Policymakers in many states have turned more and more to private managed care insurers to manage their Medicaid programs. More than half of people on Medicaid across the country are in some sort of “risk-based managed care organizations (MCOs)” and 39 states – according to comprehensive research by the Kaiser Family Foundation – use such entities. The key difference from delivery of traditional Medicaid services with these MCOs is that (in theory) the state pays the MCO a fixed fee per beneficiary and in return the MCO agrees to deliver all the needed care that beneficiary needs for that fixed fee. Thus risk for higher costs is – again in theory -shifted to the MCO through this type of contract.
North Carolina has gone a different path over the past 15 years towards introducing managed care into its Medicaid program and is often held up as a model for other states looking for innovative change. There, networks of hospitals, doctors and other providers are organized into fourteen regional systems across the state where managers work with primary care physicians to coordinate and direct care for each Medicaid patient. A fixed fee per patient is paid for this coordination service by the state with Medicaid services still being delivered and paid for under a fee for service system. However, each regional network also makes extensive use of state of the art data, local investment, primary care physician support and reimbursement incentives to identify areas where care can be improved and money can be saved. In North Carolina this Medicaid system is called Community Care or CCNC and it serves 1.3 million out of North Carolina’s 1.5 million total Medicaid recipients.
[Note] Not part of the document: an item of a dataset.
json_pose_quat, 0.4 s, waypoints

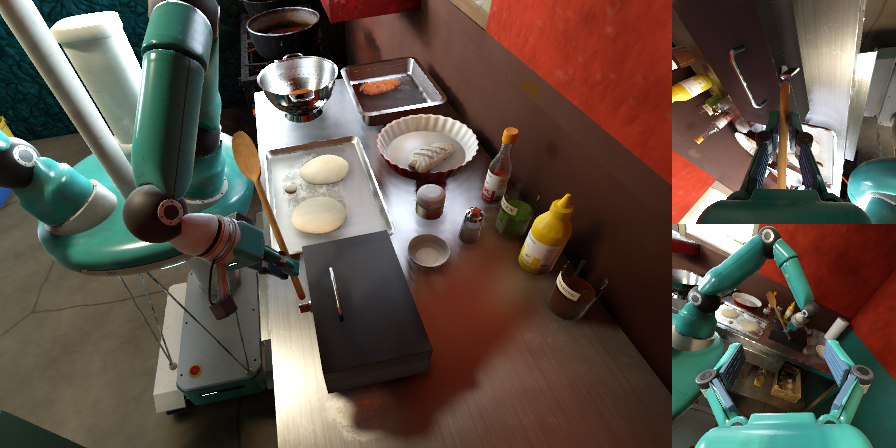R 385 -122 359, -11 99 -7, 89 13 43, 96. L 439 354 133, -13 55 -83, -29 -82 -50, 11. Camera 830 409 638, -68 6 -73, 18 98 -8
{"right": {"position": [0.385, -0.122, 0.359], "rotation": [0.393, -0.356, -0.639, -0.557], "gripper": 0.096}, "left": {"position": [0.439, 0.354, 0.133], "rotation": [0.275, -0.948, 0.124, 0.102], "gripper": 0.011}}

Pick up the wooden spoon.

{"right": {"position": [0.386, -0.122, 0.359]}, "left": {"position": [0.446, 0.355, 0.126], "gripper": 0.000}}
The North Carolina CCNC model has been popular and successful – so much so that the Commonwealth Fund developed an entire online reference source a few years ago to help other states interested in implementing some portion of CCNC’s systems.
Over the years several studies have been done of the cost savings and health delivery changes attributable to NC’s care management system. For example, the consulting group Milliman concluded in 2011 that over a four year period CCNC had saved the state over $1 billion by reducing costs around 6% by the end of the study period.
A 2012 study by the firm Treo Solutions found significantly lower inpatient hospital admissions and lower ER use among CCNC patients – two critical cost drivers in any insurance plan.
While providers, health policy experts, accounting firms and consultants have praised CCNC, North Carolina’s legislators have been less enamored. The desire among some lawmakers to remove NC’s Medicaid population from CCNC and hire a set of private managed care companies to manage the program culminated in a long and ongoing debate in North Carolina this year. Legislators wishing to change NC’s Medicaid program to one run by private insurers who agreed to accept the financial risk for caring for Medicaid patients was driven in part by a stated desire on the part of lawmakers for more “cost predictability” in the Medicaid program. Shifting the entire financial risk of caring for Medicaid patients to private insurers was seen as the way to achieve this goal although experience in some states shows that costs may not always be so predictable after the initial change.
These concerns have culminated in two results – both summarized neatly in this recent editorial in the Raleigh News and Observer.
First, North Carolina looks poised this year to essentially dismantle the CCNC program and invite bids from private health insurers to manage North Carolina’s Medicaid program. Second, legislators skeptical of previous findings that CCNC had consistently saved hundreds of millions of state tax dollars each year while improving care asked the North Carolina State Auditor to conduct an independent review of the program. That review was released on August 20th and presented a result that was at odds with the criticisms of Medicaid skeptics.
The NC State Auditor’s rigorous study was unequivocal. Looking at nearly a decade of data with a new emphasis on actual patient expenditures and provider use, the report found that CCNC was saving NC taxpayers an average of about $312 per beneficiary per year – a 9% savings or almost $400 million a year. There was decreased spending in almost all service categories with the largest reduction of 25% in inpatient hospital admissions along with “meaningful” reductions of 10.7% in prescription drug use, readmissions and visits for asthma. All these results the Auditor noted point to “improved health outcomes for CCNC members.”
The State Auditor’s research neatly fit in “with prior evaluations, further solidifying the large body of evidence demonstrating CCNC’s impact in reducing preventable hospitalizations, improving outcomes, and generating substantial cost savings that accrue to the state of North Carolina,” noted Dr. Tom Wroth, the acting President of CCNC, in an August 14th letter responding to the audit.
While one might expect such a positive independent review – ordered by the most skeptical state legislative critics of CCNC no less – might have at least some impact on the move of North Carolina towards dismantling its current Medicaid system, the report seems to have had little effect. Absent a major shift as North Carolina lawmakers struggle to complete a budget and bring to a close their longest legislative session in years, it appears that North Carolina’s Medicaid experiment – despite its documented success – is about to come to an end.